Limitations and Future Directions

We have discussed errors above where it appears that technologist initials or extensive amounts of hardware may confound our models. Improved performance may be achieved by training our model with still more generalized data including a heterogeneous set of similar confounding examples, but this would require additional time-consuming manual effort. This process could perhaps be expedited with the assistance of natural language processing or other semi-intelligent text mining techniques.

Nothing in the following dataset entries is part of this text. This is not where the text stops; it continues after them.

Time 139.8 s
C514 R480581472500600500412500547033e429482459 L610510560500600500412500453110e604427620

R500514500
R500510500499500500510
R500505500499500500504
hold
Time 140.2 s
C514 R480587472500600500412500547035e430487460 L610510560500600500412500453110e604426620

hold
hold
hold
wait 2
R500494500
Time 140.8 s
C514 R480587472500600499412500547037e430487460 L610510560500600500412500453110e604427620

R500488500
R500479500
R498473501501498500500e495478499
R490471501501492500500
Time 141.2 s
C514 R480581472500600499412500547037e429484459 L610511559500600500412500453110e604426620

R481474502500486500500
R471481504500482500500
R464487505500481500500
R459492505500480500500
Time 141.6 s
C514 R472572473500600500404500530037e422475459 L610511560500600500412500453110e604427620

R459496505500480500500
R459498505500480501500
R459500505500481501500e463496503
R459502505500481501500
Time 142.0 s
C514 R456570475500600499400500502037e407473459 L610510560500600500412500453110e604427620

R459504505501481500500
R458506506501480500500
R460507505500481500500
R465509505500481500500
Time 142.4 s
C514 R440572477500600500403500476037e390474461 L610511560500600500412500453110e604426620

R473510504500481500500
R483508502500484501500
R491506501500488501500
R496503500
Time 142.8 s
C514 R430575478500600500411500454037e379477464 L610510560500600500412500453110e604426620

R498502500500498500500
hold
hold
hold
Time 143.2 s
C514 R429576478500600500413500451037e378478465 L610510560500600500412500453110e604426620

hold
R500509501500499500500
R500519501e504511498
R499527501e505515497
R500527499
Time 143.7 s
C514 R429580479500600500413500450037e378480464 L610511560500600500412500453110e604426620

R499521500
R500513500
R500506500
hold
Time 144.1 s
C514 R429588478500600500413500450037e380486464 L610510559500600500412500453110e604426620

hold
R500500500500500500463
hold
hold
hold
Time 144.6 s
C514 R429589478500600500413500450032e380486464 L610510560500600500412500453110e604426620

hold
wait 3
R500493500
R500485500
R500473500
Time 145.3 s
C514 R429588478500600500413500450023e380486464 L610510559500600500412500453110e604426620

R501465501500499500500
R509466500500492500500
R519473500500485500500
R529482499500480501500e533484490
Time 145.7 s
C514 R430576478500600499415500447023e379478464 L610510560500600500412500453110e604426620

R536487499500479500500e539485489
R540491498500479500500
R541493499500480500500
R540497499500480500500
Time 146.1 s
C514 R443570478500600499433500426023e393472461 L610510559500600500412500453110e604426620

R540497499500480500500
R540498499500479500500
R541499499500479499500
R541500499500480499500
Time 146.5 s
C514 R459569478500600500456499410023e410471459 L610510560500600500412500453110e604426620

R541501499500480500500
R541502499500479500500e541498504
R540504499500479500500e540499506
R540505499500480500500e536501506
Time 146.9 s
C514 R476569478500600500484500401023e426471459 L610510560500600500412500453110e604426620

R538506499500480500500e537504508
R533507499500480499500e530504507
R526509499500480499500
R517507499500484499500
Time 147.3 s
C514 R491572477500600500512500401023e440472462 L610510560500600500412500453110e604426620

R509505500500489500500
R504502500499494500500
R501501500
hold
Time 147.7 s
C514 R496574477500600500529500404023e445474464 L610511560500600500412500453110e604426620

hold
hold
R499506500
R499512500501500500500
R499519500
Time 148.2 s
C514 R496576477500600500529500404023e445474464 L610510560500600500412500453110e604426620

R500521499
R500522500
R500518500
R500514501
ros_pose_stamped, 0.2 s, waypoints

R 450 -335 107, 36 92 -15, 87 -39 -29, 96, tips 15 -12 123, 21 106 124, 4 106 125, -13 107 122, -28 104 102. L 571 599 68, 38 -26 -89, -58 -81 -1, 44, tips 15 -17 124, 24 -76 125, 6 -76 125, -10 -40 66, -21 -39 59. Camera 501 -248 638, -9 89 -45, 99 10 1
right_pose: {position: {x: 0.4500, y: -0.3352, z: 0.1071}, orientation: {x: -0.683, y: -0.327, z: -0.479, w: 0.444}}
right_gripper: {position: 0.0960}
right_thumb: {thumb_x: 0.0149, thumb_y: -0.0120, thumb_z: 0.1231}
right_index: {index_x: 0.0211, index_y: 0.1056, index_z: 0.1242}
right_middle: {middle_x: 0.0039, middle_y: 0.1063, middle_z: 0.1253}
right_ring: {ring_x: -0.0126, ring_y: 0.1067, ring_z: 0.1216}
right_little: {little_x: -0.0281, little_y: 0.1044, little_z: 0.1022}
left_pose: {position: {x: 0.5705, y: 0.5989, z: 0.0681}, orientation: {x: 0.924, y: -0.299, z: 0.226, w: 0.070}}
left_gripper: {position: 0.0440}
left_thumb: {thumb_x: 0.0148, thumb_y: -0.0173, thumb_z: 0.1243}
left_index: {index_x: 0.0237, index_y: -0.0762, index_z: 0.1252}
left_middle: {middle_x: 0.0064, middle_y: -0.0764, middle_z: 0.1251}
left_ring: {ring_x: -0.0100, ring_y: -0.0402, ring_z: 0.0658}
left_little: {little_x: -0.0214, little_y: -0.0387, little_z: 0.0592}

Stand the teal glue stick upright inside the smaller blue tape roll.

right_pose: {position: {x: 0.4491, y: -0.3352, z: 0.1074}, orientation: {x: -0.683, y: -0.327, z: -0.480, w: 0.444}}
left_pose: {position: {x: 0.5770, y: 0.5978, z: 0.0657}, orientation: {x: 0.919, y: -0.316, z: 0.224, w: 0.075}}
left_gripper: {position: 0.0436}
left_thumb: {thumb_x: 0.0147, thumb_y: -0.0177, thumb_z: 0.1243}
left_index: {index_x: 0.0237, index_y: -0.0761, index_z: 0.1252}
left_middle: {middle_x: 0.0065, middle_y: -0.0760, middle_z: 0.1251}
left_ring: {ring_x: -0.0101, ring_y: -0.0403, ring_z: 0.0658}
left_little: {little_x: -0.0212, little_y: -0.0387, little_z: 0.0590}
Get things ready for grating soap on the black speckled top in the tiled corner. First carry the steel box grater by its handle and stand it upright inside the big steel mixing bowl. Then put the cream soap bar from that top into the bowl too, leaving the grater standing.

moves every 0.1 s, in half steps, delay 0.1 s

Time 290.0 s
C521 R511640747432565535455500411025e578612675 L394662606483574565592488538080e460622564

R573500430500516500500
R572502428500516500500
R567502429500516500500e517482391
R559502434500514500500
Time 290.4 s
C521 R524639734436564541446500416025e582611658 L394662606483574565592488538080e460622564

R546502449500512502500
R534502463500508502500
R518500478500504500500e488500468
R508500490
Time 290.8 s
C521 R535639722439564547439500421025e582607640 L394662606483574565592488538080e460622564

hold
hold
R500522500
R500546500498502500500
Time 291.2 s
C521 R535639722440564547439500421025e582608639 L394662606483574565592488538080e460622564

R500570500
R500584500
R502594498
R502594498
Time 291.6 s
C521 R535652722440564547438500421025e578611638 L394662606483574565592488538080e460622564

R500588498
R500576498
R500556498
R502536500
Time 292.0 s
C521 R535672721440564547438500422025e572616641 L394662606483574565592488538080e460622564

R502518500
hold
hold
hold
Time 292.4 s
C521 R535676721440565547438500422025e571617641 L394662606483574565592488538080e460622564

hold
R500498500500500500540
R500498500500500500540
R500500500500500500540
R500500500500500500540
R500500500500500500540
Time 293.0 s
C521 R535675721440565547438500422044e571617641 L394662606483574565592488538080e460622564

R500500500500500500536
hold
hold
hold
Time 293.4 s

We also found that our preprocessing transformation steps of interpolation may not work as well with original pixel matrices that are not near-square such as long bone exams, though performance was still excellent for both models in this study. Different preprocessing steps without interpolation may help our models or further iterations perform even better. Additional generalization could increase the robustness of both models; this might include rare body parts or parts without laterality that still contain lead laterality markers (i.e., chest and abdomen radiographs). Additionally, developing and testing our model and its future iterations across multiple institutions could further demonstrate generalizability. Other deep learning networks or approaches such as segmentation could be explored to improve performance and see if other useful information can be extracted.

While we believe we have improved on previous performance and have achieved accuracy comparable to human performance, it could be useful to develop a public dataset for different research groups to compare to or compete against. An interesting future direction would be either publishing our internal dataset or labeling a currently available public radiograph dataset for this purpose to allow such comparison.

Conclusions

Deep learning models can be used to classify radiographs by laterality, including an unknown category where markers are missing or uninterpretable, with very high accuracy. Because confidence scores are generated, these models can be deployed in a number of settings with parameters adjusted for desired sensitivity and specificity that could improve both historical and prospective incoming data to improve patient safety and radiologist satisfaction. Future research could target enhanced generalizability across a wide variety of studies and institutions, explore other methods of preprocessing data, and evaluate other deep learning methodologies for potential performance improvements and other important feature extraction.